For several years, the so-called Y2K bug has been a high-tech specter
terrifying government and business leaders. It is a programming flaw rooted in the fact that most computers process dates only by the last two digits, assuming the first two would be 1 and 9. When the millennium arrives, computers running everything from air-traffic control consoles to power grids could treat the date as 1900 and crash.

Solving the problem in this country alone could cost more than $50 billion, and some concerned people have begun stockpiling food and other provisions for the possibility. Even Montgomery officials, despite their work to debug their own networks, are taking precautions in case others are not as farsighted. In the days before New Year's Eve 1999, Romer will instruct several banks to stash $14 million in cash in their vaults.

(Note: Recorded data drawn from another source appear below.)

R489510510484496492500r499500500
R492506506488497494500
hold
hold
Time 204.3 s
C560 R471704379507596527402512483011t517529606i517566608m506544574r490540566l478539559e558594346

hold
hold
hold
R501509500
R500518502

That's the equivalent of one county pay period, just in case direct deposit fails.

Montgomery has been tackling the Y2K problem for the past three years.
County officials say that they have spent half the $34 million set aside to debug the county's 288 computer systems and that 36 percent have been deemed good to go come Jan. 1, 2000. The rest are scheduled to be ready by April, and county officials implored local businesses and homeowners to follow suit.

Yesterday's daylong exercise drew more than 50 local government officials from across the country -- along with a score of reporters -- to witness what might happen.

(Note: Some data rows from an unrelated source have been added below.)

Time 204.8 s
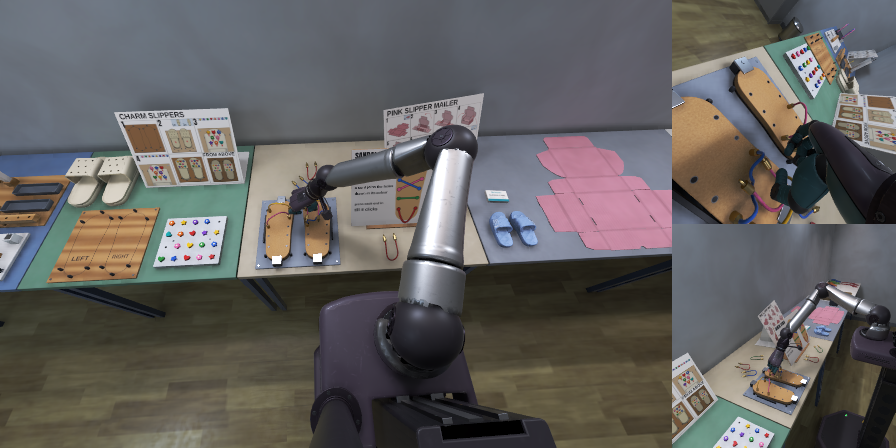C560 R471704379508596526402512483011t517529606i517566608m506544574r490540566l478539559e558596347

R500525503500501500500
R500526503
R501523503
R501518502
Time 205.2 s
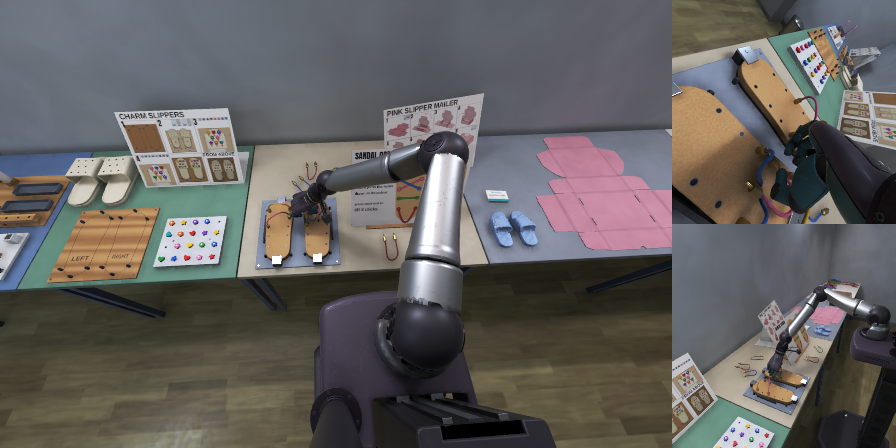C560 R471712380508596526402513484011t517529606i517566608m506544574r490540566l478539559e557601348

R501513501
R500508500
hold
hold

Just before noon, members of the media made their way to the 11th-floor nerve center of Montgomery's traffic control operation, where computers would be bumped ahead to 23:58 military time on Dec. 31, 1999. Big screen televisions flashed pictures from a few of the county's 700 intersections. And Emil J. Wolanin, chief of the county transportation systems management section, gave a preview of things to come.

"You will see," Wolanin said, as the clock ticked toward the zero hour, "that nothing in fact happens."

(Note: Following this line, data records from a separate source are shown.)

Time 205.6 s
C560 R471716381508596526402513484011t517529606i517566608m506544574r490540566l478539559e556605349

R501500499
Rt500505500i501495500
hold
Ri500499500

Wolanin was right. Several television screens showed traffic lights around the county doing what they were supposed to.

Despite the lack of drama, the Y2K bug has the potential to be especially pernicious in a technology-loving county like Montgomery. County officials are in the process of outfitting 200 county buses with Global Positioning Systems to pinpoint their exact locations every second, so as to better monitor whether they are on schedule.

But so far, Y2K problems have been largely nonexistent. About the closest county officials came to a scare was earlier this year when one system kept kicking back to 1980 when technicians tried to set a date in 2000.

County officials did not just test their computers yesterday. The day started with Romer assembling about 20 department heads and telling them to pretend New Zealand had just entered the next millennium. He then described a series of problems cropping up in the 13 hours from the time the millennium dawns in the South Pacific, sweeps across Asia and Europe, and reaches Rockville: Corrupted databases in Australia, a stalled elevator in Sweden, flashing traffic signals in Great Britain. He gave them two hours to come up with solutions.

Throughout the day, Romer injected other twists and turns in the simulated response, handled in a bunker-like room in the basement of the County Council building. A winter storm struck, common in January, and the 20,000 people attending First Night festivities in Silver Spring had no subway service to get home.

So it went, at times offering a glimpse into what Montgomery might have to deal with a little more than a year from now -- or maybe not.

© Copyright 1998 The Washington Post Company]

I remember reading about this Y2k test, but didn't notice the planned cash set-aside for late '99. Thanks for pointing it out. I wonder if there will be enough cash to stash?